Edward J. Lofgren, American physicist, Died at 102

  Health care

Edward Joseph Lofgren was born on January 18, 1914, in Chicago and died on September 5, 2016.

He was an American physicist in the early days of nuclear physics and elementary particle research at the Lawrence Berkeley Laboratory (LBL).

Lotgren was an important figure in the breakthroughs that followed the creation of the Bevatron, of which he was the director for a time.

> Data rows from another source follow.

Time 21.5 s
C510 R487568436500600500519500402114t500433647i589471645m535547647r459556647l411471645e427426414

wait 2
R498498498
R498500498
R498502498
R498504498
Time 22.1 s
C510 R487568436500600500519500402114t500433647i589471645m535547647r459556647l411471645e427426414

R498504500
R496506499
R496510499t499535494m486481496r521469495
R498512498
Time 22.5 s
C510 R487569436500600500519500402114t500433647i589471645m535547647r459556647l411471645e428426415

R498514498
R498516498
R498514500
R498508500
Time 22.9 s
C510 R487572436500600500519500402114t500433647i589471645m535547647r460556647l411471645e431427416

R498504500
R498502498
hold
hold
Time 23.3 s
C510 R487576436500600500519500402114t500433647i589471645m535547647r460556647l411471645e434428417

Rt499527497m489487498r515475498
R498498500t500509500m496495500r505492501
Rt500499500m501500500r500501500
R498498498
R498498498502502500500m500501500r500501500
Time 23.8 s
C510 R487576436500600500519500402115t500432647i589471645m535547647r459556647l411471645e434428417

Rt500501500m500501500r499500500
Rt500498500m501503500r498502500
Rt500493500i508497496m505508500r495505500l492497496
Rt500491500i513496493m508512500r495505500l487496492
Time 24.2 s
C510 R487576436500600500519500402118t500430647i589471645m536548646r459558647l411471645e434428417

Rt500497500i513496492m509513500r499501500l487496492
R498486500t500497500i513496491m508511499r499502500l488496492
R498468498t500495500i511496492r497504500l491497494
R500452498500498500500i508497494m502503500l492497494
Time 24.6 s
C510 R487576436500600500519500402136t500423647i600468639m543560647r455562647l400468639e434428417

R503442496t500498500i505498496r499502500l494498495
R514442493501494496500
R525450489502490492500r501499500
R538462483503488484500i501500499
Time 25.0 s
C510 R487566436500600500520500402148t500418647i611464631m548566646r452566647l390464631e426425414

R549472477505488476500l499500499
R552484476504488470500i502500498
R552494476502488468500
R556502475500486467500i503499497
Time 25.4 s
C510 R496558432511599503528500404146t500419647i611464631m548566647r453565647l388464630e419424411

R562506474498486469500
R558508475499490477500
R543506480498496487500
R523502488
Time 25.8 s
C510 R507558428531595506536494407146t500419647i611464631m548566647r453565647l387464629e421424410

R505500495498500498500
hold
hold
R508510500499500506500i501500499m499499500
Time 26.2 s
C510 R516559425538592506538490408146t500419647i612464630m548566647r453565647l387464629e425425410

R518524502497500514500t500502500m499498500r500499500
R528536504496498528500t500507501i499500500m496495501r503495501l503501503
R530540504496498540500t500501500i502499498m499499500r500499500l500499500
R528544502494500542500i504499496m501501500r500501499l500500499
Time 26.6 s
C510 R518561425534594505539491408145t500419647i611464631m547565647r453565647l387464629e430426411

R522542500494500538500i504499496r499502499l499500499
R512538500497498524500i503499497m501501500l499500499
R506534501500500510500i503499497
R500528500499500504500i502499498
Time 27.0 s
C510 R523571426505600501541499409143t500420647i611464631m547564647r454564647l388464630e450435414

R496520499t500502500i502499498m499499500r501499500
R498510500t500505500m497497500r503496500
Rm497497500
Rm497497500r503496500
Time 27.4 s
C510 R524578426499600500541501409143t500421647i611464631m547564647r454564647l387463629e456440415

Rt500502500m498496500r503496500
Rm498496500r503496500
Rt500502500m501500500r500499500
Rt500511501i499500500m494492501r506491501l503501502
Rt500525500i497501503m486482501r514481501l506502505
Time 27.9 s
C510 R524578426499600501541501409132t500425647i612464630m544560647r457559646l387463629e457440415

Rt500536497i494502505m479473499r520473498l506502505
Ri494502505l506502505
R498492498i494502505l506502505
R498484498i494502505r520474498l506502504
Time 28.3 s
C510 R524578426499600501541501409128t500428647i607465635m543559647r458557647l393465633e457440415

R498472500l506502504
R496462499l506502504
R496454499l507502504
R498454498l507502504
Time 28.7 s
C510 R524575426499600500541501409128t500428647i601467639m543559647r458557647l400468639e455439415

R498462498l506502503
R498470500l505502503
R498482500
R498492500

He graduated from UC Berkeley in May 1938, and got a summer job working on E. O. Lawrence’s new 37-inch cyclotron completed in 1937, at a salary of about $0.50 an hour.

At the same time there was no government funding for scientific research, and the money came from medical foundations interested in evaluating the possible uses of neutron beams for cancer treatment and for producing radio-isotopes for medical research.

During the fall of 1940 he was hired by Lawrence to help on adapting and using the 37-inch cyclotron to separate isotopes of uranium for the atomic bomb project.

He, later went to Los Alamos, where the first bombs were designed and built, and where he remained for the rest of the war.

At the end of the war he returned to Berkeley to complete the final year of his degree program, then went on to the University of Minnesota as a post doctoral fellow.

Then, Lofgren returned to the laboratory at Berkeley and remained at the Laboratory until his retirement in 1982.

Edward J. Lofgren passed away at 102 years old.